Before the deed of absolute sale was executed by the DBP in Echavez's favor, Paterno J. Ouano
filed suit for "specific performance and reconveyance" against Francisco Echavez and DBP.

The RTC and the CA dismissed the action on the ground that the sharing agreement between
Ouano and Echavez could not be enforced in view of the absence of consent of the RFC (DBP)
Issue: Whether or not the RTC and CA erred dismissing the Ouano's action

Ruling: No.

Two material facts, however, about which Ouano and Echavez are in agreement, render these
questions of academic interest only, said facts being determinative of this dispute on an
altogether different ground. These facts are:

1) that they bad both orally agreed that only Echavez would make a bid at the second
bidding called by the RFC, and that if it was accepted, they would divide the property in
proportion to their adjoining properties; and

2) that to ensure success of their scheme, they had also agreed to induce the only other
party known to be interested in the property a group headed by a Mrs. Bonsucan to desist from
presenting a bid, 28 as they did succeed in inducing Mrs. Bonsucan's group to withdraw from the
sale, paying said group P2,000 as reimbursement for its expenses. 29

These acts constitute a crime, as the Trial Court has stressed. Ouano and Echavez had promised
to share in the property in question as a consideration for Ouano's refraining from taking part in
the public auction, and they had attempted to cause and in fact succeeded in causing another
bidder to stay away from the auction. in order to cause reduction of the price of the property
auctioned In so doing, they committed the felony of machinations in public auctions defined and
penalized in Article 185 of the Revised Penal Code, supra.

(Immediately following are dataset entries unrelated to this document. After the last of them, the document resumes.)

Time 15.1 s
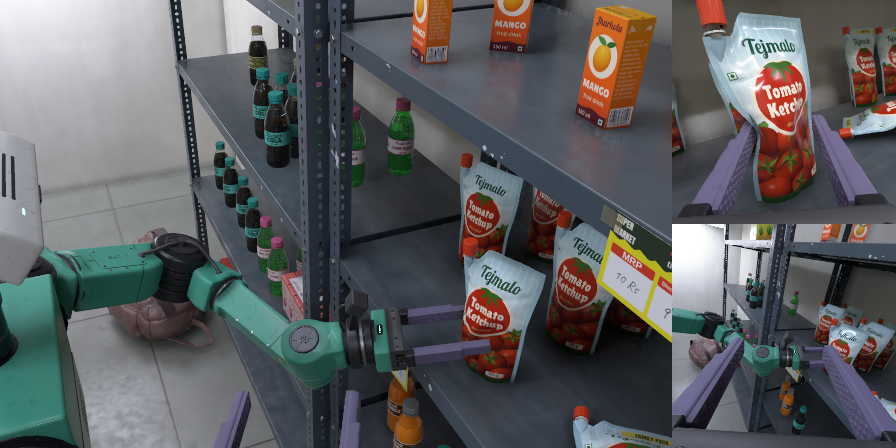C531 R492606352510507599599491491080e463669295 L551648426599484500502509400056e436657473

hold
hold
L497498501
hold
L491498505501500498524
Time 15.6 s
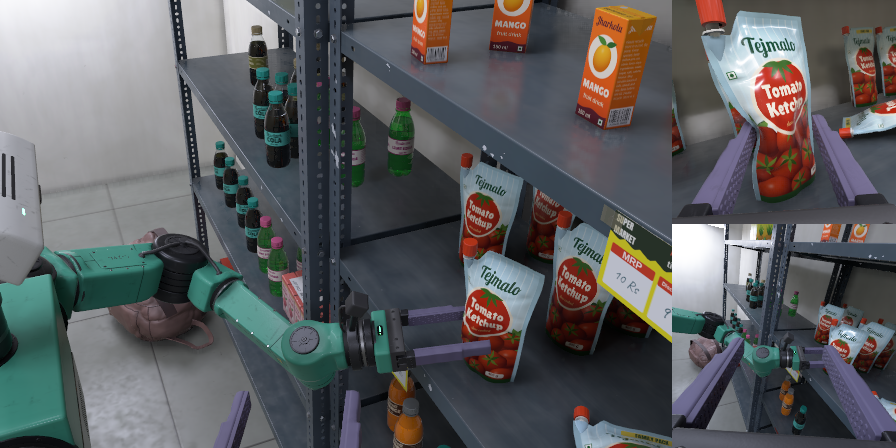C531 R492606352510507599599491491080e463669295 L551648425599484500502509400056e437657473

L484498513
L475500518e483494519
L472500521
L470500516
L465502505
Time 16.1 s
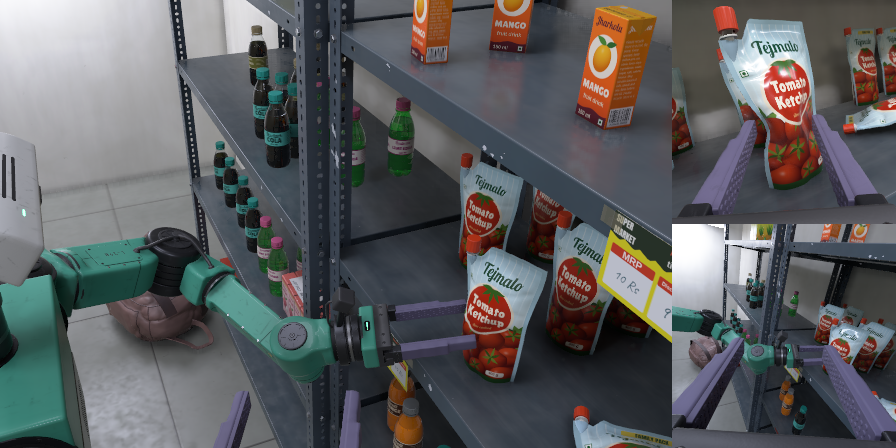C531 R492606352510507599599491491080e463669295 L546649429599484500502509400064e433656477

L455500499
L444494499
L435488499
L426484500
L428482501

That both Ouano and Echavez did these acts is a matter of record, as is the fact that thereby only
one bid that of Echavez was entered for the 'land in consequence of which Echavez eventually
acquired it. The agreement therefore being criminal in character, the parties not only have no
action against each other but are both liable to prosecution and the things and price of their
agreement subject to disposal according to the provisions of the criminal code. This, in
accordance with the so-called pari delicto principle set out in the Civil Code.

Article 1409 of said Code declares as "inexistent and void from the beginning" those contracts,
among others, "whose cause, object or purpose is contrary to law, morals, good customs, public
order or public policy," or "expressly prohibited ... by law." Such contracts "cannot be ratified
"the right to set up the defense of illegality (cannot) be waived;" and, Article 1410 adds, the
"action or defense for the declaration of the inexistence ... (thereof) does not prescribe."
Furthermore, according to Article 1411 of the same Code 30 —

... When the nullity proceeds from the illegality of the cause or object of the contract, and the
act constitutes a criminal offense, both parties being in pari delicto, they shall have no action
against each other, and both shall be prosecuted. Moreover, the provisions of the Penal Code
relative to the disposal of effects or instruments of a crime shall be applicable to the things or
the price of the contract.

xxx xxx xxx

The dismissal of Ouano's action by both the Trial Court and the Court of Appeals was thus
correct, being plainly in accord with the Civil Code provisions just referred to. Article 1411 also
dictates the proper disposition of the land involved, i.e., "the forfeiture of the proceeds of the
crime and the instruments or tools with which it was committed," as mandated by the provisions
of Article 45 of the Revised Penal Code, this being obviously the provision "of the Penal Code
relative to the disposal of effects or instruments of a crime" that Article 1411 makes "applicable
to the things or the price of the contract."

WHEREFORE, the appealed decision of the Court of Appeals is MODIFIED, so that in addition to
affirming the Trial Court's judgment dismissing Ouano's complaint and Echavez's counterclaim in
Civil Case No. R-8011, Lot No. 3-A-1 subject of said case is ordered FORFEITED in its entirety in
favor of the Government of the Philippines. No pronouncement as to costs. Let copy of this
Decision be furnished the Solicitor General.